I am so thankful for my season of abundant grace, mostly because I know it is not guaranteed, that it will likely pass as most seasons do, and that it is a gift, not something of my making.

What’s your season like right now? Is there joy you would like to share or hardship we might help you to overcome…because that’s the thing about grace. The more we give away, the more we seem to find.

Back Home

Dr. Chris Gilmer, President

 

I am back home in West Virginia, appreciating the place and my wonderful life here even more for spending a few days where my life started, on the country roads of Mississippi, during the Easter holiday. I drove along the road to Damascus and visited the church where my Mamaw Sarah took me as a child. When I closed my eyes, I could almost smell the aroma of dinner on the ground and hear “Rock of Ages” being sung by the congregation. I visited the burial place of that same woman, and my Papaw Carlton, remembering she got her wish to rest on the hillside where she told us she would await the trumpet of her Lord.

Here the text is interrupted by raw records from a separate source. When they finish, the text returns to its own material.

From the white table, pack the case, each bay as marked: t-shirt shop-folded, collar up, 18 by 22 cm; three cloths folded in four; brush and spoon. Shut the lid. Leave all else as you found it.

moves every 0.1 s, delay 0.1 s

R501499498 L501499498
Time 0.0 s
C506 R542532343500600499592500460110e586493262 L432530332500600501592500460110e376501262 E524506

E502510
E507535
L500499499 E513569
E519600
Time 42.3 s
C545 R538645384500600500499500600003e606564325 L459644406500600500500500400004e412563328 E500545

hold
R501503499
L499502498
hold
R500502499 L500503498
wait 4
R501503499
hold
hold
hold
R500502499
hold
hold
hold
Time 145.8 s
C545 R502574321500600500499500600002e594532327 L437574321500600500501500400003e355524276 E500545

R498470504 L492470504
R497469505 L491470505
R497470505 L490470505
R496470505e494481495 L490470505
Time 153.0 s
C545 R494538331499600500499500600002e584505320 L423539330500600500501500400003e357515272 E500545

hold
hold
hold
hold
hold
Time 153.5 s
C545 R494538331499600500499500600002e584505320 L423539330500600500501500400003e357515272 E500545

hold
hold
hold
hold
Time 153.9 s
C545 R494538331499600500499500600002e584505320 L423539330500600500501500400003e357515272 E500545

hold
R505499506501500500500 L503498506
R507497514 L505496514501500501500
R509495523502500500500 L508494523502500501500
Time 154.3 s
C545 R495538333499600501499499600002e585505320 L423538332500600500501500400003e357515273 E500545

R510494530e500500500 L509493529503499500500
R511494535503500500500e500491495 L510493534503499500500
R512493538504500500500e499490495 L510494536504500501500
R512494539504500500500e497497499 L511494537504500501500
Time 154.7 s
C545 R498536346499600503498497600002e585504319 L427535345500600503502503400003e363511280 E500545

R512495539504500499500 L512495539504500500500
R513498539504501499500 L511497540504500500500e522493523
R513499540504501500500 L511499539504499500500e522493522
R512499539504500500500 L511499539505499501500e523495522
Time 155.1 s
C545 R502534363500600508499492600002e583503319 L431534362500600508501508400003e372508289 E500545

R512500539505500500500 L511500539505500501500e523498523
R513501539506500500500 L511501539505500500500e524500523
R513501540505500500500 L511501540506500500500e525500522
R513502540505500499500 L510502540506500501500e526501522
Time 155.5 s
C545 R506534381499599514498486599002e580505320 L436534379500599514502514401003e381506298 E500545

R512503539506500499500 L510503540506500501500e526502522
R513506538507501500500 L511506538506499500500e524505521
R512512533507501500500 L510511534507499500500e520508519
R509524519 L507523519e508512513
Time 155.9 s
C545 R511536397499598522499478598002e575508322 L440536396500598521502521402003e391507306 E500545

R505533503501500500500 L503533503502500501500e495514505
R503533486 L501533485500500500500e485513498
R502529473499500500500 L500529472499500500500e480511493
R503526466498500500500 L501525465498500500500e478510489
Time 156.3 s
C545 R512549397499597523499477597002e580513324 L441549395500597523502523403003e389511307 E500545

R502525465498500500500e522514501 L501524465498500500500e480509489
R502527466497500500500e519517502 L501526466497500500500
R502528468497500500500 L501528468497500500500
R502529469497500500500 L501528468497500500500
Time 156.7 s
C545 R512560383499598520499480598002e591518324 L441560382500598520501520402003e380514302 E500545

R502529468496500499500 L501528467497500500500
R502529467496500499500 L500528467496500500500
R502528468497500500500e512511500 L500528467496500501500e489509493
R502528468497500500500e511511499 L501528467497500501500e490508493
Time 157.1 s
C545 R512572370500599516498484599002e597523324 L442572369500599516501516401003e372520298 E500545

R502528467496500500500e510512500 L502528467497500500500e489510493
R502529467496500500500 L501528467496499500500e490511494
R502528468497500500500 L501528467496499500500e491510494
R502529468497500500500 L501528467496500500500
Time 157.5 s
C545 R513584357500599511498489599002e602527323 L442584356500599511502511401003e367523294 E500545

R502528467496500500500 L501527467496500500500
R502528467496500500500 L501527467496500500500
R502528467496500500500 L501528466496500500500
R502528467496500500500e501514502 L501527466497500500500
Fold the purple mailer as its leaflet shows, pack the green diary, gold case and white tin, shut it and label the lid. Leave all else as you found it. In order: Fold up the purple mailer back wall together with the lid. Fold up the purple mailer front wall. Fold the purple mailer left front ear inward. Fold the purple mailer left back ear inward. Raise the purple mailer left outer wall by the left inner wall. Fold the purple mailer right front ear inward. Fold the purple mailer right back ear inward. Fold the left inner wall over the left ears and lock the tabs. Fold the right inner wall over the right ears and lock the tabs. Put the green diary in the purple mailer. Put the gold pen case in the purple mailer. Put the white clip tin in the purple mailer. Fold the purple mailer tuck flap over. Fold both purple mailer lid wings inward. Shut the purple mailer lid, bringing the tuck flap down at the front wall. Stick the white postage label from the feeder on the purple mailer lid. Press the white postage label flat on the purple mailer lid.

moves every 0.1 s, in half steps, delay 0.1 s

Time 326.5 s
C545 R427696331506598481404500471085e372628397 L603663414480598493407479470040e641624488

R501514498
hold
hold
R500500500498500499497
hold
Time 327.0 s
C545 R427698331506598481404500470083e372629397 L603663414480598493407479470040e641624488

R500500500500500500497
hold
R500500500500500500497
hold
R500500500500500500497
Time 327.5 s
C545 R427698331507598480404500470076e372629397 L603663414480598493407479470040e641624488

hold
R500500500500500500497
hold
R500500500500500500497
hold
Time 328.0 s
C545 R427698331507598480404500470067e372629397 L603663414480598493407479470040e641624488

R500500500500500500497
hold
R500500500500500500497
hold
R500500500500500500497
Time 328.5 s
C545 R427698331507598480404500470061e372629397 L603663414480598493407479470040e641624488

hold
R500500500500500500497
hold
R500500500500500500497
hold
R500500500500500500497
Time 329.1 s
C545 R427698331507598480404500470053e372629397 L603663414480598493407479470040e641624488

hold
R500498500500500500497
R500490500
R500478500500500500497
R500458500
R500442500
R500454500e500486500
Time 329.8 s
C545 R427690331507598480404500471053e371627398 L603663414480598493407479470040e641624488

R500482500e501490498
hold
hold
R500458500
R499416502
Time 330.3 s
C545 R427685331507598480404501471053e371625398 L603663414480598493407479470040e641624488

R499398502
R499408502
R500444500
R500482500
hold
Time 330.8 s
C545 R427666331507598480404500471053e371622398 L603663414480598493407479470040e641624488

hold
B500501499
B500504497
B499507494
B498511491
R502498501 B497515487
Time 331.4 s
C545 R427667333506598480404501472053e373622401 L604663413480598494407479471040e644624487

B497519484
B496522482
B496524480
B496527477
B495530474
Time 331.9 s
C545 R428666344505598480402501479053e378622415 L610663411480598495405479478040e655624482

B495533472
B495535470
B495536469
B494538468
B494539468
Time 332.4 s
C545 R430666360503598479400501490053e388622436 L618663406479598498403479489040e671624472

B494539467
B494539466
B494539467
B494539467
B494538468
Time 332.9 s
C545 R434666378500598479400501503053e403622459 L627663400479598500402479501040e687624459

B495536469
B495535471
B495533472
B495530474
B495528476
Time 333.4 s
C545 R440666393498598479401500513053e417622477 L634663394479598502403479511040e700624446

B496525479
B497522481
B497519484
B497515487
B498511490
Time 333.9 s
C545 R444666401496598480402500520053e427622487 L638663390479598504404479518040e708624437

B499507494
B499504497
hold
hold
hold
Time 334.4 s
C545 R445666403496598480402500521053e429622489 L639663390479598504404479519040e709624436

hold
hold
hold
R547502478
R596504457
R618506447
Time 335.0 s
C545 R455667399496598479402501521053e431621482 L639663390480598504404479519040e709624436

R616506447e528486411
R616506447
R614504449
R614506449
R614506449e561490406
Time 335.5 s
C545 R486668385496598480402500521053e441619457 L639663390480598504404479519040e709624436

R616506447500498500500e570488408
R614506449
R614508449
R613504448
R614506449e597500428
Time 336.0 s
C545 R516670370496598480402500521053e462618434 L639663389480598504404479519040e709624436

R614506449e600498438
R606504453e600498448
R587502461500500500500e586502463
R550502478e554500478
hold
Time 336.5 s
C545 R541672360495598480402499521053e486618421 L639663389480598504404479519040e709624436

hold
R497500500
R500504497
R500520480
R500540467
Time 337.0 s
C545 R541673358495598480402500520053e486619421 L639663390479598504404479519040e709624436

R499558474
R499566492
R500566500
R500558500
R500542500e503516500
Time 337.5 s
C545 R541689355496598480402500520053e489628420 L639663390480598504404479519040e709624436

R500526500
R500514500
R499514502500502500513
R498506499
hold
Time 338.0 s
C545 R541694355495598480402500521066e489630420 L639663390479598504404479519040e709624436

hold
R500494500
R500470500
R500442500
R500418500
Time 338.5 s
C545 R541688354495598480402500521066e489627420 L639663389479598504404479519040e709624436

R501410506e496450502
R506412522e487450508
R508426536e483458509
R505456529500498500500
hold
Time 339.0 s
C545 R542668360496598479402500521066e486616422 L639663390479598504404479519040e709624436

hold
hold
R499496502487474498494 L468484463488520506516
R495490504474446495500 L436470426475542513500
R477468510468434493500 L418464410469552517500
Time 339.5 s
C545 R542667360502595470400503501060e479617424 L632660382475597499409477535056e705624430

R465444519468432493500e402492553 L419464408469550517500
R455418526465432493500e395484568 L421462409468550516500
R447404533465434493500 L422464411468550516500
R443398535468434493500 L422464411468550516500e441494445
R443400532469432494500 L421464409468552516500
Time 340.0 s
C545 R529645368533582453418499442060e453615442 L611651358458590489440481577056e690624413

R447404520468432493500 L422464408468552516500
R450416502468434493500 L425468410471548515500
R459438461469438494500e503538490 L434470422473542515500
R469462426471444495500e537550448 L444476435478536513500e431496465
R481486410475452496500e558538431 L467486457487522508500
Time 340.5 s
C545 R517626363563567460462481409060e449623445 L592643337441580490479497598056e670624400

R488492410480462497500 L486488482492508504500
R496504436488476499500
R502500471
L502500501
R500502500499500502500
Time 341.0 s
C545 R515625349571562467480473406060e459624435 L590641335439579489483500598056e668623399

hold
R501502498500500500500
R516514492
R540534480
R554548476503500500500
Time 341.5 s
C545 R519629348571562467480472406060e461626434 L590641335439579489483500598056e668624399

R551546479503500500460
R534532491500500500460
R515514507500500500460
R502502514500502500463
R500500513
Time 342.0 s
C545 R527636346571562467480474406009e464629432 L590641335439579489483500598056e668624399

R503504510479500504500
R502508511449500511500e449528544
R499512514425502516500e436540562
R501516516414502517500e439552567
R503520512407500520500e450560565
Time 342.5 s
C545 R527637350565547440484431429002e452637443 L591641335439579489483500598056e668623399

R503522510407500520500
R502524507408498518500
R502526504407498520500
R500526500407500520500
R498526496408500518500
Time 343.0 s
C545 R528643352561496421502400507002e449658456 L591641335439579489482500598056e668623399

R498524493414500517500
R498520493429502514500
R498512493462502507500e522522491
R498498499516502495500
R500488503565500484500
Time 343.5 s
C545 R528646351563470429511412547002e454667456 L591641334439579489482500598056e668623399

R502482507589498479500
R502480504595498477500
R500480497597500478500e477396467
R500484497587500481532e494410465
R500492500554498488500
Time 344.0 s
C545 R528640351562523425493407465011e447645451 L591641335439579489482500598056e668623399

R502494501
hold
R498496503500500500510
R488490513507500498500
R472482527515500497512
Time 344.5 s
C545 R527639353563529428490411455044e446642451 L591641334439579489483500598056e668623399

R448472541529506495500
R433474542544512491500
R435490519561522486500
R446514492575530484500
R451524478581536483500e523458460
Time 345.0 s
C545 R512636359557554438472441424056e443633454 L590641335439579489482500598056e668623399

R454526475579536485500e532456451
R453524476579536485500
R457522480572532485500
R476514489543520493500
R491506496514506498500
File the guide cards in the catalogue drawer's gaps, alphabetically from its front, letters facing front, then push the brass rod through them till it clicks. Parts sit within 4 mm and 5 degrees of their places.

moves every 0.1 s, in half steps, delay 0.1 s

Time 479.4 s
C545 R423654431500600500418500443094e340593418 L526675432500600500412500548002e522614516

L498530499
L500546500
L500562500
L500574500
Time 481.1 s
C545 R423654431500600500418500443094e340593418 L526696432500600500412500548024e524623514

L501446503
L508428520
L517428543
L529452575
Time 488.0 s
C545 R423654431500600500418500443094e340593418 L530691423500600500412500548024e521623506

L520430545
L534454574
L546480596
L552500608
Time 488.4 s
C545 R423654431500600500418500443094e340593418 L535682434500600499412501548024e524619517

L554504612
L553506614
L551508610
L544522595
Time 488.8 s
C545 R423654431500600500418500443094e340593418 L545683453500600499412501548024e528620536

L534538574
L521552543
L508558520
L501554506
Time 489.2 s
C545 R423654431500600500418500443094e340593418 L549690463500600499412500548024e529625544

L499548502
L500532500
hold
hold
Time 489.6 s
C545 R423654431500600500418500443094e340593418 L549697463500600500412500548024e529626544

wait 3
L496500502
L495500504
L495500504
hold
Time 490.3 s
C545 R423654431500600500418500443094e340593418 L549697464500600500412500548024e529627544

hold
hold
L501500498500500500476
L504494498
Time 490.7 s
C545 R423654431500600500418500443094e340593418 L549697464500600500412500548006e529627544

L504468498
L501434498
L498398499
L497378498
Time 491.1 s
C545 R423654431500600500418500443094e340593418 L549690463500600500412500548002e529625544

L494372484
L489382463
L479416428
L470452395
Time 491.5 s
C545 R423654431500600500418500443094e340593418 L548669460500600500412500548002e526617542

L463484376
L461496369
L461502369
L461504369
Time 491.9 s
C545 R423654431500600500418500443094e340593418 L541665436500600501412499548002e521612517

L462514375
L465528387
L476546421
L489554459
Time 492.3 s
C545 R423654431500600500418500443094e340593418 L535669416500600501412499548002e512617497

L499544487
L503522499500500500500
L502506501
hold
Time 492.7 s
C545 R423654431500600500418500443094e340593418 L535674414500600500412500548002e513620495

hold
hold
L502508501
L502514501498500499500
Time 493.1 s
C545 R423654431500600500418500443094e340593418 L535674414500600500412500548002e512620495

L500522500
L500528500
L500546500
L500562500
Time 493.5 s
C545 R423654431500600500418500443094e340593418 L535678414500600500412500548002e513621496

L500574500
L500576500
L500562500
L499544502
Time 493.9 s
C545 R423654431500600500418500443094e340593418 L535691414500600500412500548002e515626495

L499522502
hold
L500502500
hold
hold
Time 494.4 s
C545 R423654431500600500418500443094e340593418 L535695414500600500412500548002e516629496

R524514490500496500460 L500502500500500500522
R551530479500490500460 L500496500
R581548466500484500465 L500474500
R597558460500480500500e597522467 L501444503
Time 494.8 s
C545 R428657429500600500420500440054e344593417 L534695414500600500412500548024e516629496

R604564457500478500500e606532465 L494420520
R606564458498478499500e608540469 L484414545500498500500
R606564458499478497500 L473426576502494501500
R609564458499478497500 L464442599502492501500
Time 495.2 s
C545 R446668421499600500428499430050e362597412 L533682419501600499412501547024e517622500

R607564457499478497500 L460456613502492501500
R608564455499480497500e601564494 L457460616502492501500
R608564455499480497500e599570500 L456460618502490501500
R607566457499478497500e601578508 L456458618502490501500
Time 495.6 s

Further along the paths of my youth, I ended up in Standing Pine on the Turtleneck Road where my mother was born. Standing in the spot where we returned her ashes to ashes, dust to dust, a cold wind blowing strong against my face, I felt her in the distance, coming. She always comes to me in this place, today a mighty hawk surfing the billows, high and distant, slowly getting closer until finally this magnificent bird made three passes right in front of me, closer than a hawk ever comes, lingering in reassurance before soaring back to the heights, eventually disappearing across a pasture into the tree line. Tell me that wasn’t my mama if you like, but you will be wasting your time.

I have always heard we never really know where we are going until we know where we have been. I know and I celebrate it. How about you? My new friends in West Virginia often hear me talk about the road to Damascus, so I share these words and photos to help make it as real to you as it is to me.

I am starting a new blog, random hopes, dreams, and reveries about times long past and about the moments in time we are sharing. Together, we will remember where we started and imagine where we are going as a university and as individuals. Tell us where you came from and what it means to you, and join me as we blog together today and in the years to come.